To develop fitness, SRS riders do a lot of rising trot without stirrups. In the very beginning, they are allowed to hold the saddle with one hand. But after a short period, they must always ride without holding on.
Another valuable fitness tool at the SRS is vaulting exercises. Riders must vault on and off the horse in all three gaits. They sit sideways and then facing backward on the horse in all three gaits. They also perform scissor kicks (clicking their heels together over the horse’s rump) at the canter. Hausberger stressed that agility is especially put to the test because the Eleves perform all the exercises in full formal gear–tall boots, jacket and tri-cornered hat. Hausberger admits that even good riders sometimes fall off during the vaulting exercises. It’s all part of the process of becoming better.
The third phase of each lesson consists of exercises to “sophisticate” the seat: Transitions within and between gaits play a big role here. Without his stirrups or reins, the rider demonstrates walk-canter-walk transitions, for example. He also rides transitions within each gait, from working to medium to extension and back to a working pace.
Hausberger points out that when a rider is able to demonstrate these exercises without his reins, he begins to acquire the standards of classical riding that the SRS strives to maintain. The trainer constantly corrects a rider’s position throughout each session. For example, if one of his sides is dominant and his shoulder rolls forward on that side, the trainer may ask him to go in sitting trot with the dominant hand behind his back and the other hand in the rein position. After a few minutes of this correction, they will carry on with the regular work again.
The Value of Longeing the Rider
In the final stages of the first three years, the Eleve spends his time on the longe line using the reins, and he is taught to execute all the movements of advanced dressage, except for the airs above the ground. While still on the longe, he performs half pirouettes, counter canter, flying changes, piaffe and passage and all lateral movements.

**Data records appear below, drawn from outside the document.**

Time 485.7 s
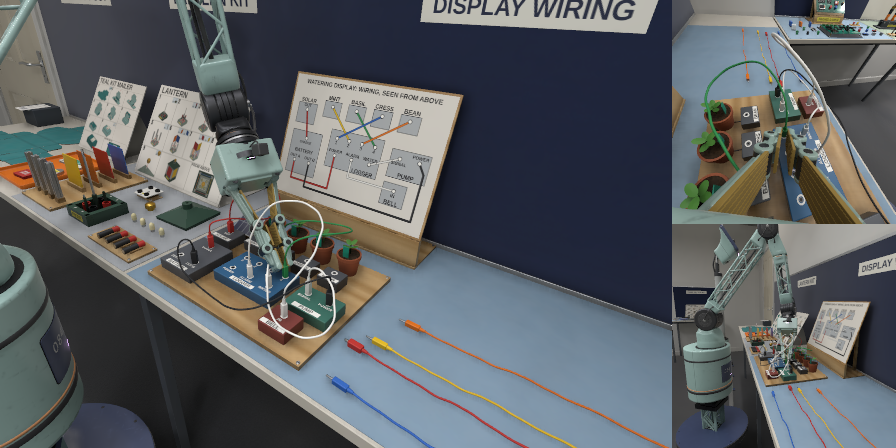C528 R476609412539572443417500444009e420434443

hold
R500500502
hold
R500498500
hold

Hausberger says it is important at this stage to have an older, experienced horse that is forgiving of rider mistakes. Once that work is completely mastered, the rider is no longer required to have longe lessons. However, it is an SRS rider’s duty to keep his seat honed. Hausberger says even advanced riders longe each other from time to time to ensure no bad habits have cropped up. “There is always the possibility for this,” he says. “For instance, when I have a problem with balance or independence, I ask a colleague to longe me.”
Hausberger says American riders in his clinics are waking up to the value of longe lessons. He says many clinic participants are excited to be put on the longe line at his suggestion. He encourages them to continue with longe lessons with their home instructors, though he admits that riders are at a disadvantage when they ride so much on their own without a formal school structure. Even without the formality of the SRS program, an occasional longe lesson is invaluable for riders, he says. Above all, it allows them to work on their athleticism, which is the crux of a good riding position and influence over the horse. It gives them a way to isolate exercises that improve coordination, agility and balance–necessary tools for all riders.
Andreas Hausberger has been with the Spanish Riding School since his acceptance as a 19-year-old student in 1984. He grew up outside Vienna, Austria, and learned to ride at an early age on his parents’ Haflinger farm. He has trained the South African national team and teaches clinics in Australia and the United States.